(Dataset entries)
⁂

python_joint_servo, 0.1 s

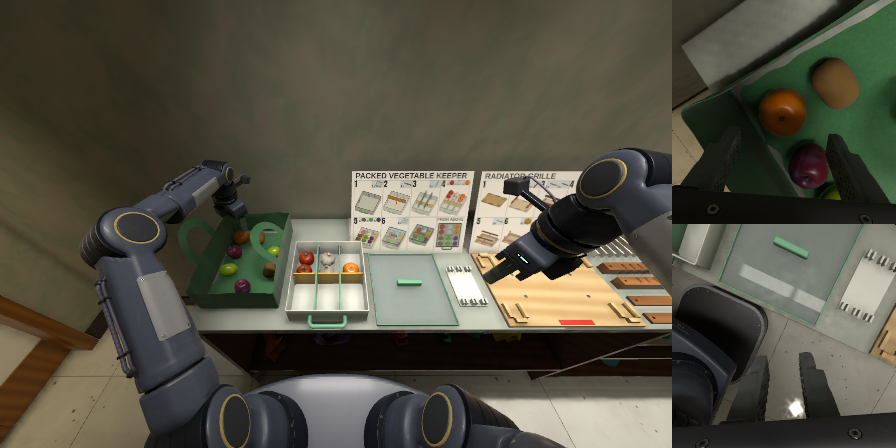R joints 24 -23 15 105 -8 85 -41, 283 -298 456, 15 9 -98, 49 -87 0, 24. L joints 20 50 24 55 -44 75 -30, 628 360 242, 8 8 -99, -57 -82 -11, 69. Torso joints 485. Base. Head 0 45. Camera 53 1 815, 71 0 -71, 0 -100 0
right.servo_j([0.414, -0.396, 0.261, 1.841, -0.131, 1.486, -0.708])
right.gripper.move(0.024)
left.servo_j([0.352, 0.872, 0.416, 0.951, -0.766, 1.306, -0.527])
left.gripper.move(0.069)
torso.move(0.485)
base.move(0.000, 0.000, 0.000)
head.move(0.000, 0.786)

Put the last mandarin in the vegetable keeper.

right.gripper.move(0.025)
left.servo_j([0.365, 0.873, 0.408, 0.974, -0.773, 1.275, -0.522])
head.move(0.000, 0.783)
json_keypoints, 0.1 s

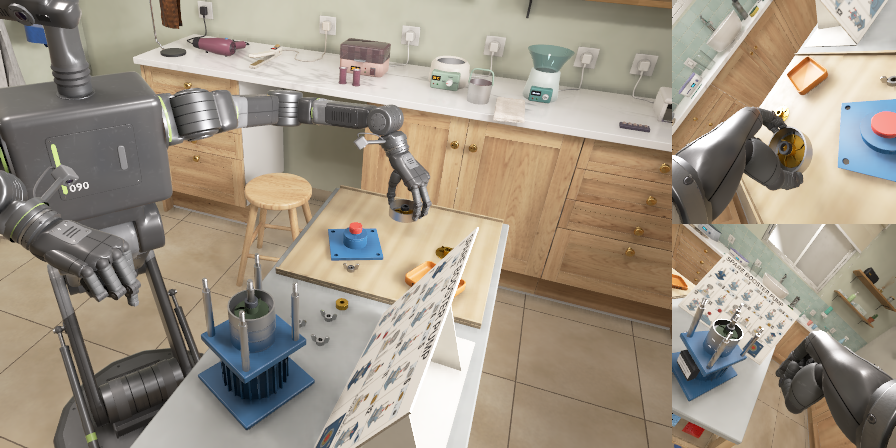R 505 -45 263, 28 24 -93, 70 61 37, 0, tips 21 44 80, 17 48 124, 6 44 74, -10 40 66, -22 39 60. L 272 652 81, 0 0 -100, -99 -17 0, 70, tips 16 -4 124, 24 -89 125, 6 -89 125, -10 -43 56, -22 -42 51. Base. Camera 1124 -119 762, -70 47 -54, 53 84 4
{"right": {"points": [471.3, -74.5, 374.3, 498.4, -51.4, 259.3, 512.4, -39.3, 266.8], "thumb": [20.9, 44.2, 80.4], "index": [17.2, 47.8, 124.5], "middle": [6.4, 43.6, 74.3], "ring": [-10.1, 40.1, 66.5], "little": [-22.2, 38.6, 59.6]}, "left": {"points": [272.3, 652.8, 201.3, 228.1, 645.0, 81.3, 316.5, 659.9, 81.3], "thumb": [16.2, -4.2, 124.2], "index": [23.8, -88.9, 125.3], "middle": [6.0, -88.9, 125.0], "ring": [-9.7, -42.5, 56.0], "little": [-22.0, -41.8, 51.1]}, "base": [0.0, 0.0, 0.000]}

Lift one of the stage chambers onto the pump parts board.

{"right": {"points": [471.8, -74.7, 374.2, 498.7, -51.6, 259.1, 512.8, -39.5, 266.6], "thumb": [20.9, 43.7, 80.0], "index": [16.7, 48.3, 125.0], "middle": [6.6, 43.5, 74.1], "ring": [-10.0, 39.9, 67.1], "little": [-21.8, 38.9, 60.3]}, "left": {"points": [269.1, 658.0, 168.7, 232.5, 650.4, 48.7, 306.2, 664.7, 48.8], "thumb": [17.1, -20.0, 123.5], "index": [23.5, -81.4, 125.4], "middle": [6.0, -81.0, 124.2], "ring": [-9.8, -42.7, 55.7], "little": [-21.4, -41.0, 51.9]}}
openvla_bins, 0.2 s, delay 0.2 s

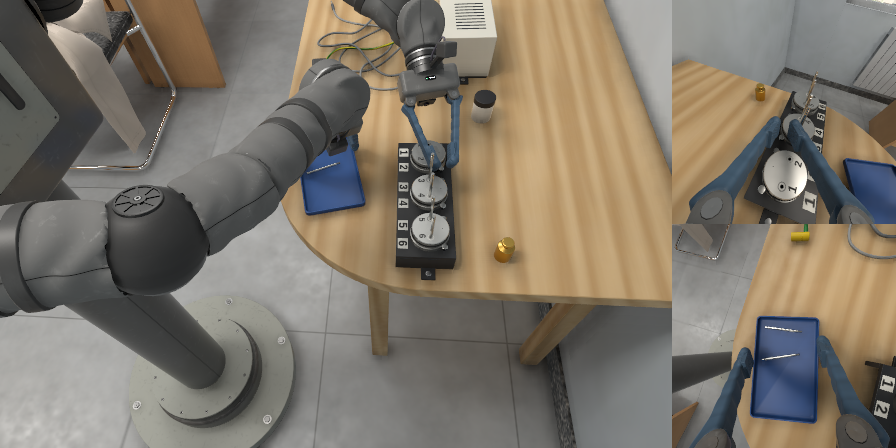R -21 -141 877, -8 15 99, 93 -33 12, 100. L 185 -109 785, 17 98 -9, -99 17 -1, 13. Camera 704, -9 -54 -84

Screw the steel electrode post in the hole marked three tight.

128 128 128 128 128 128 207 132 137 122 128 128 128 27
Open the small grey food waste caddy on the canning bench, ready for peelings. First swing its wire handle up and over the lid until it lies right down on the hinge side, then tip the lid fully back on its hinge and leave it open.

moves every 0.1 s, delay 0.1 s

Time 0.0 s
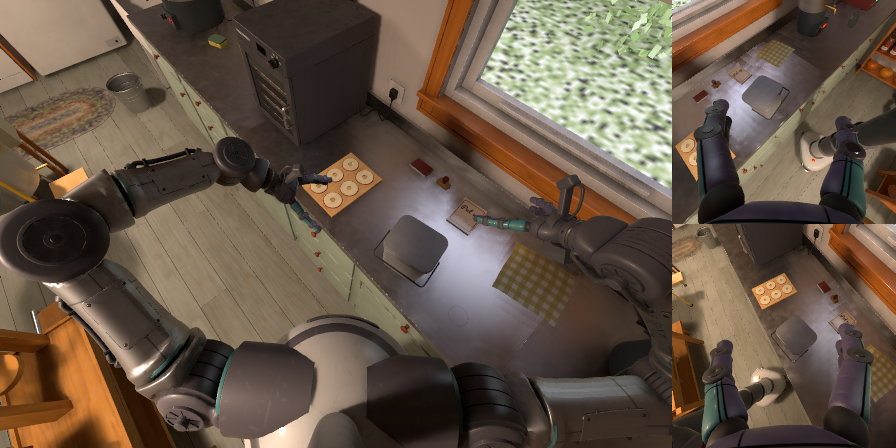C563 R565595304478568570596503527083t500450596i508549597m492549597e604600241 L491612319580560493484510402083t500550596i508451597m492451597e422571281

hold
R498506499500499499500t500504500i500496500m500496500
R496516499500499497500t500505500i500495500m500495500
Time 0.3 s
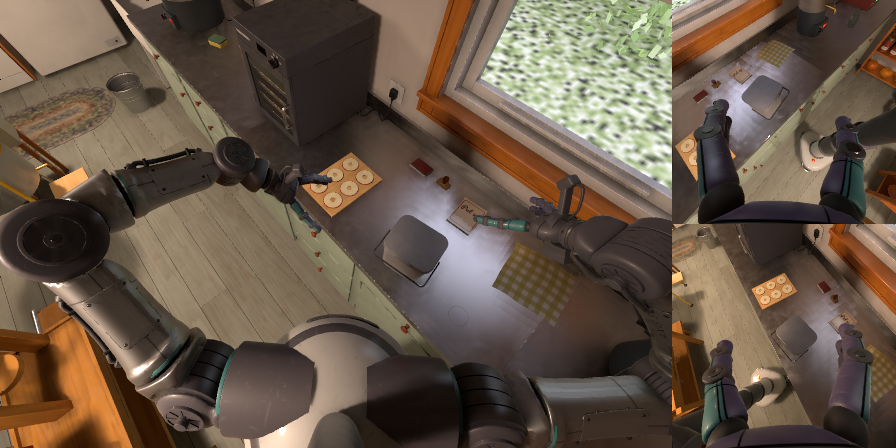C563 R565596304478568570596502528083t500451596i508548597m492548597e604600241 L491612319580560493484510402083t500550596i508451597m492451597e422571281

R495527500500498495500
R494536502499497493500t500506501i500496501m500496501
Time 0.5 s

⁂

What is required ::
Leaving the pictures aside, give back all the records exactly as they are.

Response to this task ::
python_joint_servo, 0.1 s

R joints 24 -23 15 105 -8 85 -41, 283 -298 456, 15 9 -98, 49 -87 0, 24. L joints 20 50 24 55 -44 75 -30, 628 360 242, 8 8 -99, -57 -82 -11, 69. Torso joints 485. Base. Head 0 45. Camera 53 1 815, 71 0 -71, 0 -100 0
right.servo_j([0.414, -0.396, 0.261, 1.841, -0.131, 1.486, -0.708])
right.gripper.move(0.024)
left.servo_j([0.352, 0.872, 0.416, 0.951, -0.766, 1.306, -0.527])
left.gripper.move(0.069)
torso.move(0.485)
base.move(0.000, 0.000, 0.000)
head.move(0.000, 0.786)

Put the last mandarin in the vegetable keeper.

right.gripper.move(0.025)
left.servo_j([0.365, 0.873, 0.408, 0.974, -0.773, 1.275, -0.522])
head.move(0.000, 0.783)
json_keypoints, 0.1 s

R 505 -45 263, 28 24 -93, 70 61 37, 0, tips 21 44 80, 17 48 124, 6 44 74, -10 40 66, -22 39 60. L 272 652 81, 0 0 -100, -99 -17 0, 70, tips 16 -4 124, 24 -89 125, 6 -89 125, -10 -43 56, -22 -42 51. Base. Camera 1124 -119 762, -70 47 -54, 53 84 4
{"right": {"points": [471.3, -74.5, 374.3, 498.4, -51.4, 259.3, 512.4, -39.3, 266.8], "thumb": [20.9, 44.2, 80.4], "index": [17.2, 47.8, 124.5], "middle": [6.4, 43.6, 74.3], "ring": [-10.1, 40.1, 66.5], "little": [-22.2, 38.6, 59.6]}, "left": {"points": [272.3, 652.8, 201.3, 228.1, 645.0, 81.3, 316.5, 659.9, 81.3], "thumb": [16.2, -4.2, 124.2], "index": [23.8, -88.9, 125.3], "middle": [6.0, -88.9, 125.0], "ring": [-9.7, -42.5, 56.0], "little": [-22.0, -41.8, 51.1]}, "base": [0.0, 0.0, 0.000]}

Lift one of the stage chambers onto the pump parts board.

{"right": {"points": [471.8, -74.7, 374.2, 498.7, -51.6, 259.1, 512.8, -39.5, 266.6], "thumb": [20.9, 43.7, 80.0], "index": [16.7, 48.3, 125.0], "middle": [6.6, 43.5, 74.1], "ring": [-10.0, 39.9, 67.1], "little": [-21.8, 38.9, 60.3]}, "left": {"points": [269.1, 658.0, 168.7, 232.5, 650.4, 48.7, 306.2, 664.7, 48.8], "thumb": [17.1, -20.0, 123.5], "index": [23.5, -81.4, 125.4], "middle": [6.0, -81.0, 124.2], "ring": [-9.8, -42.7, 55.7], "little": [-21.4, -41.0, 51.9]}}
openvla_bins, 0.2 s, delay 0.2 s

R -21 -141 877, -8 15 99, 93 -33 12, 100. L 185 -109 785, 17 98 -9, -99 17 -1, 13. Camera 704, -9 -54 -84

Screw the steel electrode post in the hole marked three tight.

128 128 128 128 128 128 207 132 137 122 128 128 128 27
Open the small grey food waste caddy on the canning bench, ready for peelings. First swing its wire handle up and over the lid until it lies right down on the hinge side, then tip the lid fully back on its hinge and leave it open.

moves every 0.1 s, delay 0.1 s

Time 0.0 s
C563 R565595304478568570596503527083t500450596i508549597m492549597e604600241 L491612319580560493484510402083t500550596i508451597m492451597e422571281

hold
R498506499500499499500t500504500i500496500m500496500
R496516499500499497500t500505500i500495500m500495500
Time 0.3 s
C563 R565596304478568570596502528083t500451596i508548597m492548597e604600241 L491612319580560493484510402083t500550596i508451597m492451597e422571281

R495527500500498495500
R494536502499497493500t500506501i500496501m500496501
Time 0.5 s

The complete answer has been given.